Esempio n. 1
0
    def train(self, batch_size, fold_idx, normalize=True, augment=False):
        """ Dataset for model training
        Args:
            batch_size: int, number of images in a batch
            fold_idx: int, index of fold, from 0 to n_folds - 1
            normalize: bool, wether to normalize training data
                                    with Welford's online algorithm.
            augment: bool, wether to use augmentation or not
        Returns:
            data: TensroFlow dataset
            steps: int, number of steps in train epoch
        """
        if not (fold_idx >= 0 and fold_idx < self.n_folds):
            raise Exception(('Fold index {} is out of expected range:' +
                             '  [0, {}]').format(fold_idx, self.n_folds - 1))

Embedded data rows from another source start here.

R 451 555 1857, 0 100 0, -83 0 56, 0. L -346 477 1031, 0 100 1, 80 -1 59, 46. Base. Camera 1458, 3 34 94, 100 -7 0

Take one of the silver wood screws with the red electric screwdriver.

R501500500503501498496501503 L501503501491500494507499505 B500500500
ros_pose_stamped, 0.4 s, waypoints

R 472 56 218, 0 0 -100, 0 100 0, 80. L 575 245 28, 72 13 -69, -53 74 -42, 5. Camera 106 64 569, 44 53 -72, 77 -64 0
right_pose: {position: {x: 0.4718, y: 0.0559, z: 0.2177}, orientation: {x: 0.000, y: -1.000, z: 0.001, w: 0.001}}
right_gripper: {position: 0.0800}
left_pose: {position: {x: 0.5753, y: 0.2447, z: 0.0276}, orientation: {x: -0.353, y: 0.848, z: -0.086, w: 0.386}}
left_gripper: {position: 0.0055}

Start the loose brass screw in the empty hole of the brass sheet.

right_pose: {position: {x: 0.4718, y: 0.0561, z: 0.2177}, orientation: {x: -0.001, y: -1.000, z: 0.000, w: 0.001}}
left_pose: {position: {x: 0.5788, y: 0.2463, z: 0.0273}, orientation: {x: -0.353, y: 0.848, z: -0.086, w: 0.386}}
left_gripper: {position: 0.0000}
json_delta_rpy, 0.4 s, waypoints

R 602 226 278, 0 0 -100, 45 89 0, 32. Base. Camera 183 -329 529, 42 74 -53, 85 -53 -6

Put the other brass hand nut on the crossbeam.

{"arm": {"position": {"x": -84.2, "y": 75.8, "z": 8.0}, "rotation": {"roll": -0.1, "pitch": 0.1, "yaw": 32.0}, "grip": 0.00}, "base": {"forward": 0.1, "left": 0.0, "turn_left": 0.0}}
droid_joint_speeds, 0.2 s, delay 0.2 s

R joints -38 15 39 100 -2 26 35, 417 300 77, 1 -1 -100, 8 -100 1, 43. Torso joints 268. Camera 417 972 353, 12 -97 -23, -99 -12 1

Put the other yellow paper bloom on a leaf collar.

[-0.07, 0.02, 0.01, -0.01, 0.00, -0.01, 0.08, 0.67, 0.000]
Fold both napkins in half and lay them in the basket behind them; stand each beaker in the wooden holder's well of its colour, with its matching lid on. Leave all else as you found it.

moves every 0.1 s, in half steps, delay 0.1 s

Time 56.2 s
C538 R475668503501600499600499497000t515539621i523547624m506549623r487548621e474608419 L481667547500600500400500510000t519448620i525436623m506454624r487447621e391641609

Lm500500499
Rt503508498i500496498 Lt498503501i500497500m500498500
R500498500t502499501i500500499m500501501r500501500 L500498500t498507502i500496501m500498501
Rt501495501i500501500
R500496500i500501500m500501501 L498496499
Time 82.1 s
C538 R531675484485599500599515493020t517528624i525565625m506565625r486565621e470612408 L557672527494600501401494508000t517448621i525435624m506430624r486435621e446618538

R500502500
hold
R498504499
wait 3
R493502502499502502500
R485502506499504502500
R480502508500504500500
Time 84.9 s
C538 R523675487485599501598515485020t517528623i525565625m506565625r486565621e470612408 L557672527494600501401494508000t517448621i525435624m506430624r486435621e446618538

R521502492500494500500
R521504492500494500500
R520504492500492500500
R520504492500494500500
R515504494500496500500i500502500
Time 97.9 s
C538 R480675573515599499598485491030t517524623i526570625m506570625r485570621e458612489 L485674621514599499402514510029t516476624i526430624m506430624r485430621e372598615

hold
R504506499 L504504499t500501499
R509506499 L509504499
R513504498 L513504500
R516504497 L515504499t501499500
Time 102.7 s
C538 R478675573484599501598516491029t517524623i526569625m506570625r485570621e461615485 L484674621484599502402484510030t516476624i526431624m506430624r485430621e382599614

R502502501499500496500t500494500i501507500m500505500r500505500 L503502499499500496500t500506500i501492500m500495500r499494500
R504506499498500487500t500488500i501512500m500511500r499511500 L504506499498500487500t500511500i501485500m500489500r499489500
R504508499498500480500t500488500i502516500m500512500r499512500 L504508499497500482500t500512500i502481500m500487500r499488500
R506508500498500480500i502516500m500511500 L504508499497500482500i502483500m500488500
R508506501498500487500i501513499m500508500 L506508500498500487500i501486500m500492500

        if normalize and augment:
            raise Exception('Both augmentations and normalization ' +
                            'with Welford algo is not supported ')

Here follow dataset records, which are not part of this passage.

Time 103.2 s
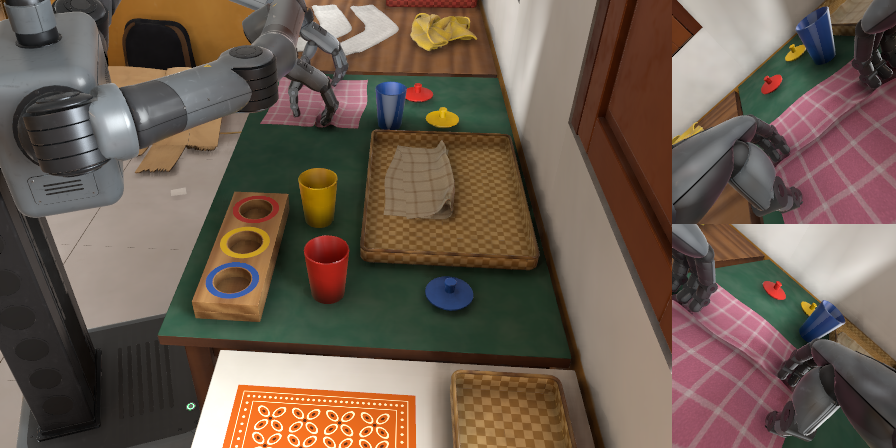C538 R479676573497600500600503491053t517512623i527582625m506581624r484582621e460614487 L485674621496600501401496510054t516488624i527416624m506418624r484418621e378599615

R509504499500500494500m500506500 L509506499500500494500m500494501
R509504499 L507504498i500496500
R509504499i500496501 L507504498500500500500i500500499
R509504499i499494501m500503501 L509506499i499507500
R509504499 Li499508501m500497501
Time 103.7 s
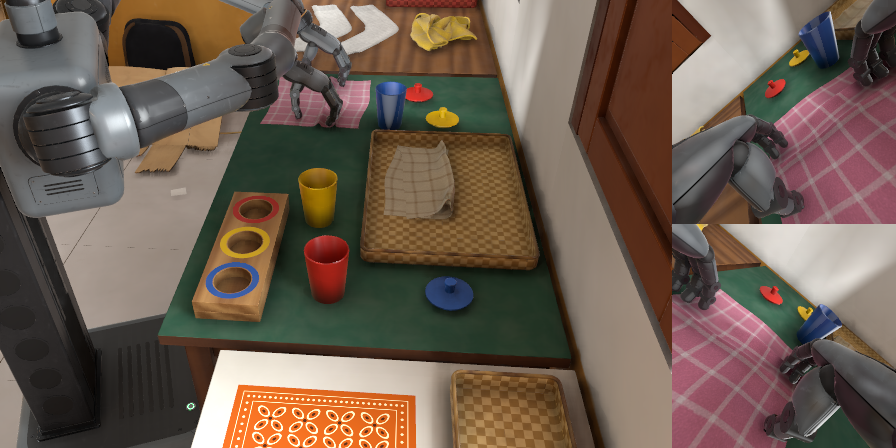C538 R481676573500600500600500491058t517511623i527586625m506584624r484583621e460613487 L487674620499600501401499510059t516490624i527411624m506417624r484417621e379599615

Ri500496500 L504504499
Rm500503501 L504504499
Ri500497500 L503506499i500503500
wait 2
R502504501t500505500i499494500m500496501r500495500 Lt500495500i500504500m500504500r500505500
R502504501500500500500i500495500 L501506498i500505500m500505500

        print(' ... Generating Training Dataset ... ')
        if self.n_folds == 1:
            train_idx = range(0, len(self.filenames))
        else:
            train_idx, _ = list(self.kf.split(self.filenames))[fold_idx]

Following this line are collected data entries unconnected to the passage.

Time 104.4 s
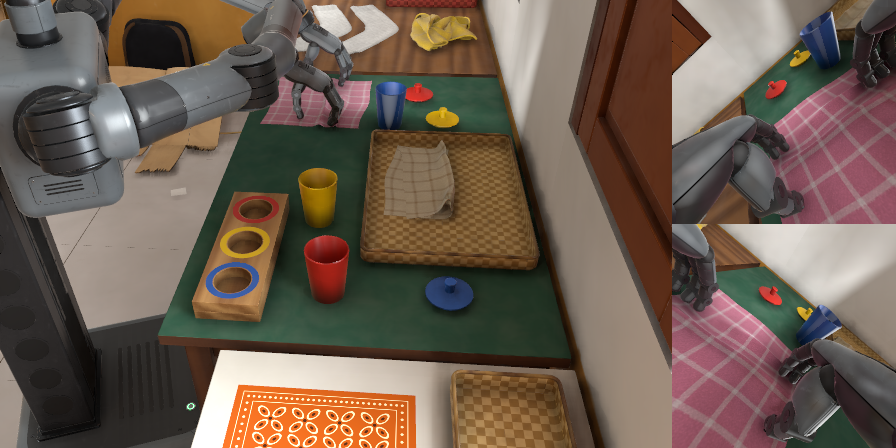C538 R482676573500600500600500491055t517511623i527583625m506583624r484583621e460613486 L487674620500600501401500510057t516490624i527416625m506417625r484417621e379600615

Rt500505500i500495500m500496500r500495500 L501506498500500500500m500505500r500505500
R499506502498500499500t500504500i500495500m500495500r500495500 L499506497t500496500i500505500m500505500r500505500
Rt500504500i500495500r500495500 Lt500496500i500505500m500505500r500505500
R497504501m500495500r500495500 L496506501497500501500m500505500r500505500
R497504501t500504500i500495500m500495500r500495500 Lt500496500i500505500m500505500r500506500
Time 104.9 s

        filenames = np.array(self.filenames)[train_idx]
        labels = np.array(self.labels)[train_idx]
        steps = math.ceil(len(filenames) / batch_size)
        if normalize:
            mean, std = Normalizer.calc_mean_and_std(filenames, self.img_size)
            mean = np.array([mean['red'], mean['green'], mean['blue']])
            std = np.array([std['red'], std['green'], std['blue']])
        else:
            # values taken from ImageNet Dataset
            mean = np.array([0.485, 0.456, 0.406])
            std = np.array([0.229, 0.224, 0.225])
        self.normalizer = Normalizer(mean, std)
        data = tf.data.Dataset.from_tensor_slices(
            (tf.constant(filenames), tf.constant(labels)))
        data = data.map(self.parse_fn)
        if augment:
            augs = [self.flip, self.color, self.rotate, self.zoom]
            for f in augs:
                data = data.map(f, num_parallel_calls=4)
            data = data.map(self.drop, num_parallel_calls=4)
        data = data.shuffle(buffer_size=len(filenames))
        data = data.batch(batch_size)
        data = data.prefetch(1)
        return data, steps